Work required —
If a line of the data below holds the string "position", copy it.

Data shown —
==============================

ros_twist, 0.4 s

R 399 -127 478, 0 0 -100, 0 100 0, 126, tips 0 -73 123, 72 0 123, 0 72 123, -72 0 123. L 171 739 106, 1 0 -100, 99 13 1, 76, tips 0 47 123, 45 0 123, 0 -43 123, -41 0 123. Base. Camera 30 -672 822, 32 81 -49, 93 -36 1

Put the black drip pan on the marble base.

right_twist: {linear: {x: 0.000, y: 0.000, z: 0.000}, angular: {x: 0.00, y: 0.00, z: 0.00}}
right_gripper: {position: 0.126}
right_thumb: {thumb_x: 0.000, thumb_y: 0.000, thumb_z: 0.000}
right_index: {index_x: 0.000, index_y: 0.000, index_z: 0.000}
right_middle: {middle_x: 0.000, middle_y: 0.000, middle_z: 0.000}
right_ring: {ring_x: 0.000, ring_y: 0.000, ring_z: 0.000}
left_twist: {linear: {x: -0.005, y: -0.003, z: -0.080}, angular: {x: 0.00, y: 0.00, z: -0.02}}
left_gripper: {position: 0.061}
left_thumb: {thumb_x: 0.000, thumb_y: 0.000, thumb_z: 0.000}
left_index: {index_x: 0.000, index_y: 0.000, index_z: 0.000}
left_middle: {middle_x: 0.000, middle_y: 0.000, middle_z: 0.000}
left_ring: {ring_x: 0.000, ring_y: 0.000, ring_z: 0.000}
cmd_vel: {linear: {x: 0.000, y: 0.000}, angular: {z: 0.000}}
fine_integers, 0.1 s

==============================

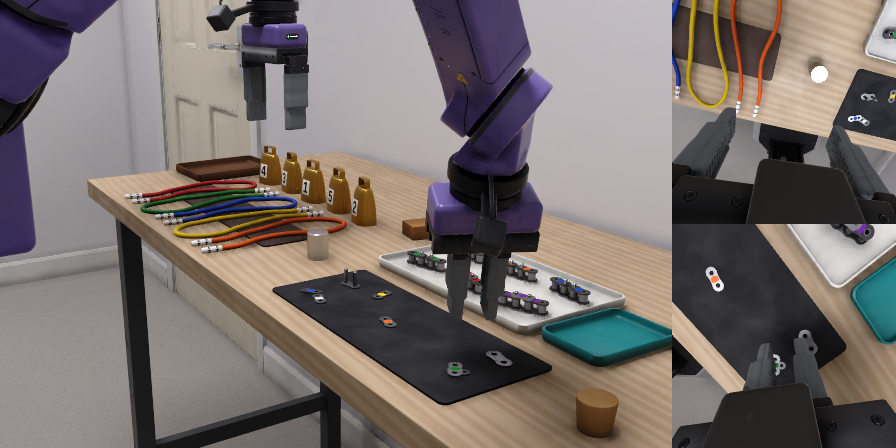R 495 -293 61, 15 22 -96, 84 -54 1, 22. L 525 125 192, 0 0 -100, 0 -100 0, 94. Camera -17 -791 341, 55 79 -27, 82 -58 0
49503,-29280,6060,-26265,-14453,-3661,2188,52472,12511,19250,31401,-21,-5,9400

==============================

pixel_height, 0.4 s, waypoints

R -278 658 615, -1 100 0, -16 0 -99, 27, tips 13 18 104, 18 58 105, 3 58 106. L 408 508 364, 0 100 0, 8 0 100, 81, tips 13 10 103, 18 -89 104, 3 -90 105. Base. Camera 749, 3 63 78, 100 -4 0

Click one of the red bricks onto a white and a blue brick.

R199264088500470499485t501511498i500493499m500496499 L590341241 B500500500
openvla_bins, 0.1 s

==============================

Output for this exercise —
right_gripper: {position: 0.126}
left_gripper: {position: 0.061}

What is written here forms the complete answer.